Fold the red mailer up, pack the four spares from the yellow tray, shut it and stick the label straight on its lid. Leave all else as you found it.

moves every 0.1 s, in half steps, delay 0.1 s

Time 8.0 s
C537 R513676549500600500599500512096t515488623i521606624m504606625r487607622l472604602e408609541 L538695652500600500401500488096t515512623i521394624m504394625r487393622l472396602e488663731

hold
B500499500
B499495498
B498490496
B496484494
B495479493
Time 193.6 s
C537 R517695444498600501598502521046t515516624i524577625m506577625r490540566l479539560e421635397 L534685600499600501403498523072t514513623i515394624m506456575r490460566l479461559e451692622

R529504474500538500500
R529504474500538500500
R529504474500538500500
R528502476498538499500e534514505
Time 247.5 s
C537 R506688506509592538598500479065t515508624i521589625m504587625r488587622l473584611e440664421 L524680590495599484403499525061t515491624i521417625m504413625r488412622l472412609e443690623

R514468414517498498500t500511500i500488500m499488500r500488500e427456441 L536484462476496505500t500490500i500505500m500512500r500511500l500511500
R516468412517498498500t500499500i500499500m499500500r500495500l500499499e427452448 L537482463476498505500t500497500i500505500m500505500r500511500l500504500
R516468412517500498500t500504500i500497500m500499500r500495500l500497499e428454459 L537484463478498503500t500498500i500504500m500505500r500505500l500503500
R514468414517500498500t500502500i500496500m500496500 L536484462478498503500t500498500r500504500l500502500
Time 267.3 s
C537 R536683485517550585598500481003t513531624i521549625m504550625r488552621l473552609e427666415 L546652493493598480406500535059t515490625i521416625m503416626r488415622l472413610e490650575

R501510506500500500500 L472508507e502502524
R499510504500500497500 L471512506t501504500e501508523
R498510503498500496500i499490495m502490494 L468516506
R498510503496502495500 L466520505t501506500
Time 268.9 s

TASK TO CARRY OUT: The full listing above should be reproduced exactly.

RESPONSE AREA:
Fold the red mailer up, pack the four spares from the yellow tray, shut it and stick the label straight on its lid. Leave all else as you found it.

moves every 0.1 s, in half steps, delay 0.1 s

Time 8.0 s
C537 R513676549500600500599500512096t515488623i521606624m504606625r487607622l472604602e408609541 L538695652500600500401500488096t515512623i521394624m504394625r487393622l472396602e488663731

hold
B500499500
B499495498
B498490496
B496484494
B495479493
Time 193.6 s
C537 R517695444498600501598502521046t515516624i524577625m506577625r490540566l479539560e421635397 L534685600499600501403498523072t514513623i515394624m506456575r490460566l479461559e451692622

R529504474500538500500
R529504474500538500500
R529504474500538500500
R528502476498538499500e534514505
Time 247.5 s
C537 R506688506509592538598500479065t515508624i521589625m504587625r488587622l473584611e440664421 L524680590495599484403499525061t515491624i521417625m504413625r488412622l472412609e443690623

R514468414517498498500t500511500i500488500m499488500r500488500e427456441 L536484462476496505500t500490500i500505500m500512500r500511500l500511500
R516468412517498498500t500499500i500499500m499500500r500495500l500499499e427452448 L537482463476498505500t500497500i500505500m500505500r500511500l500504500
R516468412517500498500t500504500i500497500m500499500r500495500l500497499e428454459 L537484463478498503500t500498500i500504500m500505500r500505500l500503500
R514468414517500498500t500502500i500496500m500496500 L536484462478498503500t500498500r500504500l500502500
Time 267.3 s
C537 R536683485517550585598500481003t513531624i521549625m504550625r488552621l473552609e427666415 L546652493493598480406500535059t515490625i521416625m503416626r488415622l472413610e490650575

R501510506500500500500 L472508507e502502524
R499510504500500497500 L471512506t501504500e501508523
R498510503498500496500i499490495m502490494 L468516506
R498510503496502495500 L466520505t501506500
Time 268.9 s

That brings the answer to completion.